What is data cleaning?
Data cleaning is the process of preparing data for analysis by modifying or removing the data that is inaccurate, incomplete, meaningless, duplicated, or formatted inappropriately. Usually, this data is not essential or helpful when it comes to analyzing data as it may disturb the further processes or may generate inaccurate or irrelevant outputs. There are several methods for data cleaning data depending upon the nature of data.
The purpose of data cleaning is not merely to erase information to create room for fresh data, but to find a manner to improve the precision of a data set without necessarily deleting information.

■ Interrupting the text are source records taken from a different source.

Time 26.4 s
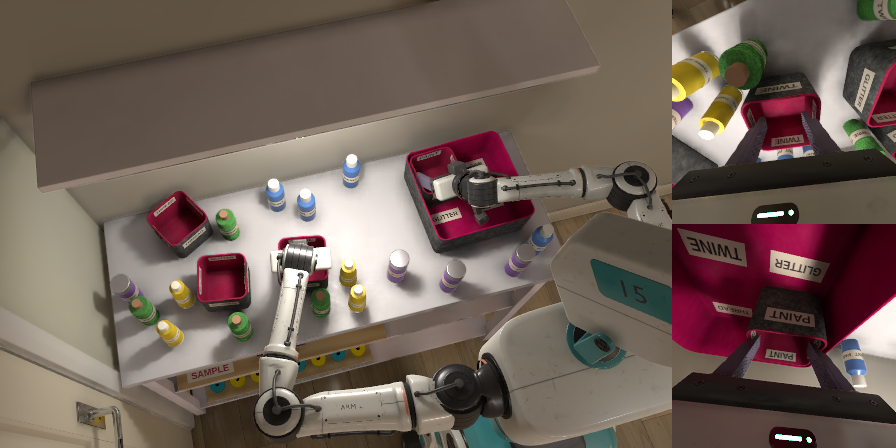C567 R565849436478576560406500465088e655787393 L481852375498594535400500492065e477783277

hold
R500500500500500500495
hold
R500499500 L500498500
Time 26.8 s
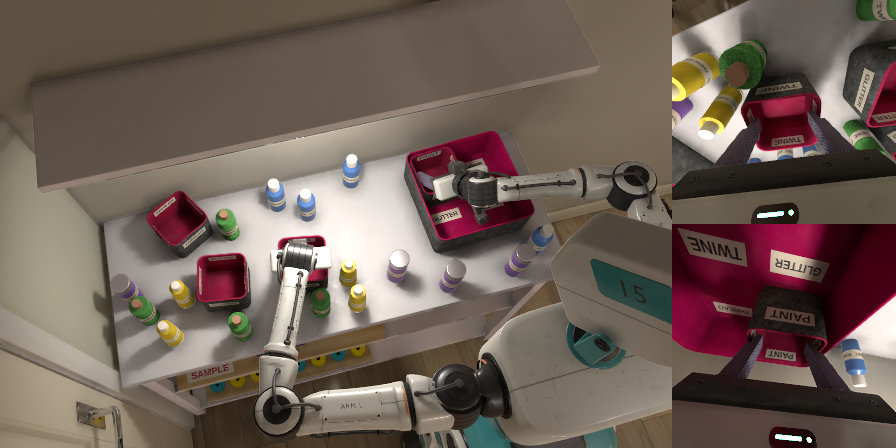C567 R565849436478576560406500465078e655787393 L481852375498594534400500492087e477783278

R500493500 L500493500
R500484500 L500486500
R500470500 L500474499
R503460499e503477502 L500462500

For one, data cleaning includes more actions than removing data, such as fixing spelling and syntax errors, standardizing data sets, and correcting mistakes such as empty fields, missing codes, and identifying duplicate data points. Data cleaning is considered as a foundation element of the data science basics because it plays an important role in the analysis and uncovering the reliable answers that are hidden inside the data.
What are the techniques of Data Cleaning?
a) Handling(Filling) missing values: The missing values in data can be filled using any of the techniques mentioned below:
i. Ignoring/Dropping: In some of the cases it is better to ignore or drop a tuple that contains missing value rather than filling it. Generally this is practiced in large dataset, where excluding some tuples does not affect the information conveyed by the data. But it is discouraged for small dataset as it might lead to losing of important information.
ii. Fill Missing values manually: You can also fill the missing values manually by understanding the nature of data. Usually, this is performed in small dataset rather than large dataset as it is more time consuming in case of large dataset.
iii. Filling Central values (Mean/Median) in missing values: This technique is far better than the above mentioned ones. In these techniques we insert the mean or median of respective attribute to the missing values. For better results first we group the data on the basic of similarities of attributes and apply this technique.
iv. Interpolation: This is one of the reliable, accurate and scientific ways of filling missing value. According to interpolation technique, we first develop relation among the attributes and then predict the most probable and accurate value for the missing places.
This can be achieved by regression, Bayesian formulation, and Decision tree induction.
b) Removing Noise (smoothing) from Data: What is noise in data? Actually, noise in data is any kind of random error or variance in measured attributes. The outliers present in data can also be regarded as the noise. The noise present in data may highly affect our mining result (or we can say prediction). So noisy in data is not considered as good data for mining purpose and it should be removed as far as possible. Before we remove noise let’s know how can we detect noise in our data? There are many noise detecting techniques that we can use, but the most scientific and informative technique is visualization technique. It includes visualization of different attributes of data in the form of graph or plots. Some of the informative plots includes scatter plot, box plot etc.
One of the most popular methods used for smoothing (Noise removing) our data is Binning method. Binning method is used to smooth the sorted value by looking its neighborhoods. The sorted values are distributed into number of bins (groups or buckets). This is also called as local smoothing as it consults neighbor for noise removing.
Let’s see what actually binning means from an example.
We have sorted data as – 7, 9,14,15,17,19,22,25
Bin 1 = 7, 9, 14, 15
Bin 2 = 17, 19, 22, 25
Smoothing by Bin means: We replace each members of bin by the mean of respective bins. It can be shown as:
Bin 1 = 11.25, 11.25, 11.25, 11.25
Bin 2 = 20.75, 20.75, 20.75, 20.75
Smoothing by Bin boundary: We replace the values with nearest boundary value of bin. It can be shown as:
Bin 1 = 7, 7, 15, 15
Bin 2 = 17, 17, 25, 25
Smoothing can also be done by the removing outliers. When similar values are clustered (grouped) then the values that remain outside the cluster are called outliers.